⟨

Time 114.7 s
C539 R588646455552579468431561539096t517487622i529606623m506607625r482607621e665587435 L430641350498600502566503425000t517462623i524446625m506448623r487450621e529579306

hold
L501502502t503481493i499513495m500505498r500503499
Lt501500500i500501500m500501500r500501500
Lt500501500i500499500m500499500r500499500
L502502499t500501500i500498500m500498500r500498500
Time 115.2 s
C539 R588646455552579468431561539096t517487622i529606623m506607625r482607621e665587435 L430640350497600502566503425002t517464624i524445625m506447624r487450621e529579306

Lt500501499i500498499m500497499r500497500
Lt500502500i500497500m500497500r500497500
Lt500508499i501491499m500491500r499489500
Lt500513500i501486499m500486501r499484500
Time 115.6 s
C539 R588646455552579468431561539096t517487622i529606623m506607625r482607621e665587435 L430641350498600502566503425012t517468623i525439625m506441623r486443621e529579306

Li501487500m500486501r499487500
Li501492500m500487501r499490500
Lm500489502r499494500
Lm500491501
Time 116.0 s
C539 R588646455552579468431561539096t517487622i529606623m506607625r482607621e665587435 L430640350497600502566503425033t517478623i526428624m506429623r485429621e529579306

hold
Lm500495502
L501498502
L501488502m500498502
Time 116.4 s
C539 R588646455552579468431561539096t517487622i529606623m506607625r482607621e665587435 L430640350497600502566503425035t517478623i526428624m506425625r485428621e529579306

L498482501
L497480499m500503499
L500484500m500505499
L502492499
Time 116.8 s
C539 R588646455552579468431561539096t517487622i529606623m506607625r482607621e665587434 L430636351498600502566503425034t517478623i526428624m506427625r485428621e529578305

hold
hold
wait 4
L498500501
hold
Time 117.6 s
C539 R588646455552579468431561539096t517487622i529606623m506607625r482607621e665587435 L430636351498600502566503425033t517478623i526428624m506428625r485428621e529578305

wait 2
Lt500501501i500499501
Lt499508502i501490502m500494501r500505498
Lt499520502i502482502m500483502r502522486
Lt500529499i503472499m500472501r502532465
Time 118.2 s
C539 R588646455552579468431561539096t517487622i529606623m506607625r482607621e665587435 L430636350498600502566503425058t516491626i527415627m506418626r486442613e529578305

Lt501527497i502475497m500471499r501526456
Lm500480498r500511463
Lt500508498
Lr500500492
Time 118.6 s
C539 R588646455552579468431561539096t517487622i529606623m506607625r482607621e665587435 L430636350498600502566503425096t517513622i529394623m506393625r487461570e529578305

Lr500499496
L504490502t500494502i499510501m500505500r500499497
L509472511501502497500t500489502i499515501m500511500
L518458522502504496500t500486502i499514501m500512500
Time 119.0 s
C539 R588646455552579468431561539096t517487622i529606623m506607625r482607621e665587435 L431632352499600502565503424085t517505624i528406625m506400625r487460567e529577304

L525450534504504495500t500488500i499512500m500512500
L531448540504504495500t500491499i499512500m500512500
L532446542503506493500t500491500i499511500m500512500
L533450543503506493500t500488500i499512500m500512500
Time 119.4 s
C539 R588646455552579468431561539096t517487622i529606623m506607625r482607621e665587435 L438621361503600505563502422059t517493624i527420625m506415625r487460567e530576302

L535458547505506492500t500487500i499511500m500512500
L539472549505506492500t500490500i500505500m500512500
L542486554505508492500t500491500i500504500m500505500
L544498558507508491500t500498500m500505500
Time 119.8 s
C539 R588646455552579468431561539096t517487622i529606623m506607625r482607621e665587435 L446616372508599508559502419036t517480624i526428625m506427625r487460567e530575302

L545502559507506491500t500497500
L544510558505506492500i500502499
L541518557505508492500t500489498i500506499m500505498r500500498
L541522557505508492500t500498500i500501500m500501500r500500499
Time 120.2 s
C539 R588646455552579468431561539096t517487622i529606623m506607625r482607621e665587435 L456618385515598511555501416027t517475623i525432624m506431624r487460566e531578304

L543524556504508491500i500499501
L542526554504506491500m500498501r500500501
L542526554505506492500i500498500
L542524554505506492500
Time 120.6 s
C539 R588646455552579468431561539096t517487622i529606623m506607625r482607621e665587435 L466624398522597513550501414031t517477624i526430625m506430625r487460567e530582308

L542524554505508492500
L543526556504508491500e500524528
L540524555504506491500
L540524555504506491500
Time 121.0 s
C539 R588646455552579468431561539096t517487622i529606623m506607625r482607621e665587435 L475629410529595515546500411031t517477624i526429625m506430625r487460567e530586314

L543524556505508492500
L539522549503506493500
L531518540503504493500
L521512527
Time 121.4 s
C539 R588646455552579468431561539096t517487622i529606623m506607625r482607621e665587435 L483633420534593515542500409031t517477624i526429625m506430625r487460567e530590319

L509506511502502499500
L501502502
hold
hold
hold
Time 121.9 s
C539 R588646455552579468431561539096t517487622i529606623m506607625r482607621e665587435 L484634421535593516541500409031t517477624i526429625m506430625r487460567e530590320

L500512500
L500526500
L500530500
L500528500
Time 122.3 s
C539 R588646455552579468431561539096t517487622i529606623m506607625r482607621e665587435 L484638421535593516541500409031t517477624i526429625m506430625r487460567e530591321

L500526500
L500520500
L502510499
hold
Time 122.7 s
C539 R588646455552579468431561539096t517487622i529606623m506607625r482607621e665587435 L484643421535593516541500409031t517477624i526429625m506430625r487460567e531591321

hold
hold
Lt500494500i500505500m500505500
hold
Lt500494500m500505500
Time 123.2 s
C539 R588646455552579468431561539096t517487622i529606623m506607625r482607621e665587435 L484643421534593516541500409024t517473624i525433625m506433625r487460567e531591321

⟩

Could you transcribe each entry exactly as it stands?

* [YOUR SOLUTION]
Time 114.7 s
C539 R588646455552579468431561539096t517487622i529606623m506607625r482607621e665587435 L430641350498600502566503425000t517462623i524446625m506448623r487450621e529579306

hold
L501502502t503481493i499513495m500505498r500503499
Lt501500500i500501500m500501500r500501500
Lt500501500i500499500m500499500r500499500
L502502499t500501500i500498500m500498500r500498500
Time 115.2 s
C539 R588646455552579468431561539096t517487622i529606623m506607625r482607621e665587435 L430640350497600502566503425002t517464624i524445625m506447624r487450621e529579306

Lt500501499i500498499m500497499r500497500
Lt500502500i500497500m500497500r500497500
Lt500508499i501491499m500491500r499489500
Lt500513500i501486499m500486501r499484500
Time 115.6 s
C539 R588646455552579468431561539096t517487622i529606623m506607625r482607621e665587435 L430641350498600502566503425012t517468623i525439625m506441623r486443621e529579306

Li501487500m500486501r499487500
Li501492500m500487501r499490500
Lm500489502r499494500
Lm500491501
Time 116.0 s
C539 R588646455552579468431561539096t517487622i529606623m506607625r482607621e665587435 L430640350497600502566503425033t517478623i526428624m506429623r485429621e529579306

hold
Lm500495502
L501498502
L501488502m500498502
Time 116.4 s
C539 R588646455552579468431561539096t517487622i529606623m506607625r482607621e665587435 L430640350497600502566503425035t517478623i526428624m506425625r485428621e529579306

L498482501
L497480499m500503499
L500484500m500505499
L502492499
Time 116.8 s
C539 R588646455552579468431561539096t517487622i529606623m506607625r482607621e665587434 L430636351498600502566503425034t517478623i526428624m506427625r485428621e529578305

hold
hold
wait 4
L498500501
hold
Time 117.6 s
C539 R588646455552579468431561539096t517487622i529606623m506607625r482607621e665587435 L430636351498600502566503425033t517478623i526428624m506428625r485428621e529578305

wait 2
Lt500501501i500499501
Lt499508502i501490502m500494501r500505498
Lt499520502i502482502m500483502r502522486
Lt500529499i503472499m500472501r502532465
Time 118.2 s
C539 R588646455552579468431561539096t517487622i529606623m506607625r482607621e665587435 L430636350498600502566503425058t516491626i527415627m506418626r486442613e529578305

Lt501527497i502475497m500471499r501526456
Lm500480498r500511463
Lt500508498
Lr500500492
Time 118.6 s
C539 R588646455552579468431561539096t517487622i529606623m506607625r482607621e665587435 L430636350498600502566503425096t517513622i529394623m506393625r487461570e529578305

Lr500499496
L504490502t500494502i499510501m500505500r500499497
L509472511501502497500t500489502i499515501m500511500
L518458522502504496500t500486502i499514501m500512500
Time 119.0 s
C539 R588646455552579468431561539096t517487622i529606623m506607625r482607621e665587435 L431632352499600502565503424085t517505624i528406625m506400625r487460567e529577304

L525450534504504495500t500488500i499512500m500512500
L531448540504504495500t500491499i499512500m500512500
L532446542503506493500t500491500i499511500m500512500
L533450543503506493500t500488500i499512500m500512500
Time 119.4 s
C539 R588646455552579468431561539096t517487622i529606623m506607625r482607621e665587435 L438621361503600505563502422059t517493624i527420625m506415625r487460567e530576302

L535458547505506492500t500487500i499511500m500512500
L539472549505506492500t500490500i500505500m500512500
L542486554505508492500t500491500i500504500m500505500
L544498558507508491500t500498500m500505500
Time 119.8 s
C539 R588646455552579468431561539096t517487622i529606623m506607625r482607621e665587435 L446616372508599508559502419036t517480624i526428625m506427625r487460567e530575302

L545502559507506491500t500497500
L544510558505506492500i500502499
L541518557505508492500t500489498i500506499m500505498r500500498
L541522557505508492500t500498500i500501500m500501500r500500499
Time 120.2 s
C539 R588646455552579468431561539096t517487622i529606623m506607625r482607621e665587435 L456618385515598511555501416027t517475623i525432624m506431624r487460566e531578304

L543524556504508491500i500499501
L542526554504506491500m500498501r500500501
L542526554505506492500i500498500
L542524554505506492500
Time 120.6 s
C539 R588646455552579468431561539096t517487622i529606623m506607625r482607621e665587435 L466624398522597513550501414031t517477624i526430625m506430625r487460567e530582308

L542524554505508492500
L543526556504508491500e500524528
L540524555504506491500
L540524555504506491500
Time 121.0 s
C539 R588646455552579468431561539096t517487622i529606623m506607625r482607621e665587435 L475629410529595515546500411031t517477624i526429625m506430625r487460567e530586314

L543524556505508492500
L539522549503506493500
L531518540503504493500
L521512527
Time 121.4 s
C539 R588646455552579468431561539096t517487622i529606623m506607625r482607621e665587435 L483633420534593515542500409031t517477624i526429625m506430625r487460567e530590319

L509506511502502499500
L501502502
hold
hold
hold
Time 121.9 s
C539 R588646455552579468431561539096t517487622i529606623m506607625r482607621e665587435 L484634421535593516541500409031t517477624i526429625m506430625r487460567e530590320

L500512500
L500526500
L500530500
L500528500
Time 122.3 s
C539 R588646455552579468431561539096t517487622i529606623m506607625r482607621e665587435 L484638421535593516541500409031t517477624i526429625m506430625r487460567e530591321

L500526500
L500520500
L502510499
hold
Time 122.7 s
C539 R588646455552579468431561539096t517487622i529606623m506607625r482607621e665587435 L484643421535593516541500409031t517477624i526429625m506430625r487460567e531591321

hold
hold
Lt500494500i500505500m500505500
hold
Lt500494500m500505500
Time 123.2 s
C539 R588646455552579468431561539096t517487622i529606623m506607625r482607621e665587435 L484643421534593516541500409024t517473624i525433625m506433625r487460567e531591321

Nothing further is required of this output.